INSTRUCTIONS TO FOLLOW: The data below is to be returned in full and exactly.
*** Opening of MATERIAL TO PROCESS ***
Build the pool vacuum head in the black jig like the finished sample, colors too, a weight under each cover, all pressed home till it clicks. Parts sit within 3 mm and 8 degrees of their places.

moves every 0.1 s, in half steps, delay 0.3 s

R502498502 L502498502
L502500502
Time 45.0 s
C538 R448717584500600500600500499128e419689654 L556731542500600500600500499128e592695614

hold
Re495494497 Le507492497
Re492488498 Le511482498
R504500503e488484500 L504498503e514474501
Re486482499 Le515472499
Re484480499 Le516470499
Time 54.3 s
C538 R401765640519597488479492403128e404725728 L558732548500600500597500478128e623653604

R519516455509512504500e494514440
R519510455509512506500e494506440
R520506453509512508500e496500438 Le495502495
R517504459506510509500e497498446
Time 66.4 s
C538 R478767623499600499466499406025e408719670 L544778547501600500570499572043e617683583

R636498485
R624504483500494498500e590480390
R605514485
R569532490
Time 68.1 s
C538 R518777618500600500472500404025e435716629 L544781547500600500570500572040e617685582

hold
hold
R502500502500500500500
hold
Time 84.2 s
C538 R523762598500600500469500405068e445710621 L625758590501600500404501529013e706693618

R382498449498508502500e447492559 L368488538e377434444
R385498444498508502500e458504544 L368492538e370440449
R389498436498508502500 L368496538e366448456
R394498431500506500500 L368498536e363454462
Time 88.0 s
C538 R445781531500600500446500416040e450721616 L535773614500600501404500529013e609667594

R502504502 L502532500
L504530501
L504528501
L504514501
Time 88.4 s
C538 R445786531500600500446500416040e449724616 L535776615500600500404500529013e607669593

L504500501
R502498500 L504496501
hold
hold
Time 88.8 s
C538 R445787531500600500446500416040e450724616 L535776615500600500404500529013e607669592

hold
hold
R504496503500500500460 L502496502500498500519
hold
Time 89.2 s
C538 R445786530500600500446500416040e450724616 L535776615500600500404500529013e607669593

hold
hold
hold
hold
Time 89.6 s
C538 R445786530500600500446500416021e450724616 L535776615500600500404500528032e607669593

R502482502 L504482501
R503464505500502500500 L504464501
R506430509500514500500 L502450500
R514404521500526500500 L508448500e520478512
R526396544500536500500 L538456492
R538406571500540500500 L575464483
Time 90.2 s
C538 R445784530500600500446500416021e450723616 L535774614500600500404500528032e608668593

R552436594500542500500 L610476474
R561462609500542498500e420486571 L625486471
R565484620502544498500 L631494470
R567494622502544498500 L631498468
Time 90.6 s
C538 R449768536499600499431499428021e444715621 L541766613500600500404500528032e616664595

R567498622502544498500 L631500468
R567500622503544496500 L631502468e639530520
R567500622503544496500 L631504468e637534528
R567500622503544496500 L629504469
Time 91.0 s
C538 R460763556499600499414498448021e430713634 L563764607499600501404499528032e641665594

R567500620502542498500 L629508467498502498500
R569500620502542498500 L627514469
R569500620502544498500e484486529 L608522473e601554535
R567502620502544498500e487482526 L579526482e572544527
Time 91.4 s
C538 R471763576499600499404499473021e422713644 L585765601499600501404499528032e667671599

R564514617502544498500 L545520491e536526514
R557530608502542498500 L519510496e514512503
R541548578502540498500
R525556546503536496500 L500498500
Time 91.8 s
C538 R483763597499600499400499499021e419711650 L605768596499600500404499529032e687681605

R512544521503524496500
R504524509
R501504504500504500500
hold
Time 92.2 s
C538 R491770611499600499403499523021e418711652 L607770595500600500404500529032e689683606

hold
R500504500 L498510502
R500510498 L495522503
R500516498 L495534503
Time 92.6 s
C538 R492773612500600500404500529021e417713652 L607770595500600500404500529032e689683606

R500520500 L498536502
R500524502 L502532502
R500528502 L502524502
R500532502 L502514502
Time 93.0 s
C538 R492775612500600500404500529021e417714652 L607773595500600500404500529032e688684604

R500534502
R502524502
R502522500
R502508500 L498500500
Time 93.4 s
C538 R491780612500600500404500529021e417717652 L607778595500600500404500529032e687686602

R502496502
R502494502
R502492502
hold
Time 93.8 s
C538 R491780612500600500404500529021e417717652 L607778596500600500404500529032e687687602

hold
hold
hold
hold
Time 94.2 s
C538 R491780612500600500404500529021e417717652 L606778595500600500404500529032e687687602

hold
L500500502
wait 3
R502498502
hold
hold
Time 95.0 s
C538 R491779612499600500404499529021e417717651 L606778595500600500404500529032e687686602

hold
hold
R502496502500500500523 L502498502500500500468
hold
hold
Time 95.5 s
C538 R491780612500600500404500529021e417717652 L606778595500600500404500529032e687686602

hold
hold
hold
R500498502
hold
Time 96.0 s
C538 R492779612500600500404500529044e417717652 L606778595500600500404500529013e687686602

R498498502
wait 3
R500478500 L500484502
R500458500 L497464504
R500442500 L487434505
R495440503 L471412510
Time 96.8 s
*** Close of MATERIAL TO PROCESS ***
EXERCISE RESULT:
Build the pool vacuum head in the black jig like the finished sample, colors too, a weight under each cover, all pressed home till it clicks. Parts sit within 3 mm and 8 degrees of their places.

moves every 0.1 s, in half steps, delay 0.3 s

R502498502 L502498502
L502500502
Time 45.0 s
C538 R448717584500600500600500499128e419689654 L556731542500600500600500499128e592695614

hold
Re495494497 Le507492497
Re492488498 Le511482498
R504500503e488484500 L504498503e514474501
Re486482499 Le515472499
Re484480499 Le516470499
Time 54.3 s
C538 R401765640519597488479492403128e404725728 L558732548500600500597500478128e623653604

R519516455509512504500e494514440
R519510455509512506500e494506440
R520506453509512508500e496500438 Le495502495
R517504459506510509500e497498446
Time 66.4 s
C538 R478767623499600499466499406025e408719670 L544778547501600500570499572043e617683583

R636498485
R624504483500494498500e590480390
R605514485
R569532490
Time 68.1 s
C538 R518777618500600500472500404025e435716629 L544781547500600500570500572040e617685582

hold
hold
R502500502500500500500
hold
Time 84.2 s
C538 R523762598500600500469500405068e445710621 L625758590501600500404501529013e706693618

R382498449498508502500e447492559 L368488538e377434444
R385498444498508502500e458504544 L368492538e370440449
R389498436498508502500 L368496538e366448456
R394498431500506500500 L368498536e363454462
Time 88.0 s
C538 R445781531500600500446500416040e450721616 L535773614500600501404500529013e609667594

R502504502 L502532500
L504530501
L504528501
L504514501
Time 88.4 s
C538 R445786531500600500446500416040e449724616 L535776615500600500404500529013e607669593

L504500501
R502498500 L504496501
hold
hold
Time 88.8 s
C538 R445787531500600500446500416040e450724616 L535776615500600500404500529013e607669592

hold
hold
R504496503500500500460 L502496502500498500519
hold
Time 89.2 s
C538 R445786530500600500446500416040e450724616 L535776615500600500404500529013e607669593

hold
hold
hold
hold
Time 89.6 s
C538 R445786530500600500446500416021e450724616 L535776615500600500404500528032e607669593

R502482502 L504482501
R503464505500502500500 L504464501
R506430509500514500500 L502450500
R514404521500526500500 L508448500e520478512
R526396544500536500500 L538456492
R538406571500540500500 L575464483
Time 90.2 s
C538 R445784530500600500446500416021e450723616 L535774614500600500404500528032e608668593

R552436594500542500500 L610476474
R561462609500542498500e420486571 L625486471
R565484620502544498500 L631494470
R567494622502544498500 L631498468
Time 90.6 s
C538 R449768536499600499431499428021e444715621 L541766613500600500404500528032e616664595

R567498622502544498500 L631500468
R567500622503544496500 L631502468e639530520
R567500622503544496500 L631504468e637534528
R567500622503544496500 L629504469
Time 91.0 s
C538 R460763556499600499414498448021e430713634 L563764607499600501404499528032e641665594

R567500620502542498500 L629508467498502498500
R569500620502542498500 L627514469
R569500620502544498500e484486529 L608522473e601554535
R567502620502544498500e487482526 L579526482e572544527
Time 91.4 s
C538 R471763576499600499404499473021e422713644 L585765601499600501404499528032e667671599

R564514617502544498500 L545520491e536526514
R557530608502542498500 L519510496e514512503
R541548578502540498500
R525556546503536496500 L500498500
Time 91.8 s
C538 R483763597499600499400499499021e419711650 L605768596499600500404499529032e687681605

R512544521503524496500
R504524509
R501504504500504500500
hold
Time 92.2 s
C538 R491770611499600499403499523021e418711652 L607770595500600500404500529032e689683606

hold
R500504500 L498510502
R500510498 L495522503
R500516498 L495534503
Time 92.6 s
C538 R492773612500600500404500529021e417713652 L607770595500600500404500529032e689683606

R500520500 L498536502
R500524502 L502532502
R500528502 L502524502
R500532502 L502514502
Time 93.0 s
C538 R492775612500600500404500529021e417714652 L607773595500600500404500529032e688684604

R500534502
R502524502
R502522500
R502508500 L498500500
Time 93.4 s
C538 R491780612500600500404500529021e417717652 L607778595500600500404500529032e687686602

R502496502
R502494502
R502492502
hold
Time 93.8 s
C538 R491780612500600500404500529021e417717652 L607778596500600500404500529032e687687602

hold
hold
hold
hold
Time 94.2 s
C538 R491780612500600500404500529021e417717652 L606778595500600500404500529032e687687602

hold
L500500502
wait 3
R502498502
hold
hold
Time 95.0 s
C538 R491779612499600500404499529021e417717651 L606778595500600500404500529032e687686602

hold
hold
R502496502500500500523 L502498502500500500468
hold
hold
Time 95.5 s
C538 R491780612500600500404500529021e417717652 L606778595500600500404500529032e687686602

hold
hold
hold
R500498502
hold
Time 96.0 s
C538 R492779612500600500404500529044e417717652 L606778595500600500404500529013e687686602

R498498502
wait 3
R500478500 L500484502
R500458500 L497464504
R500442500 L487434505
R495440503 L471412510
Time 96.8 s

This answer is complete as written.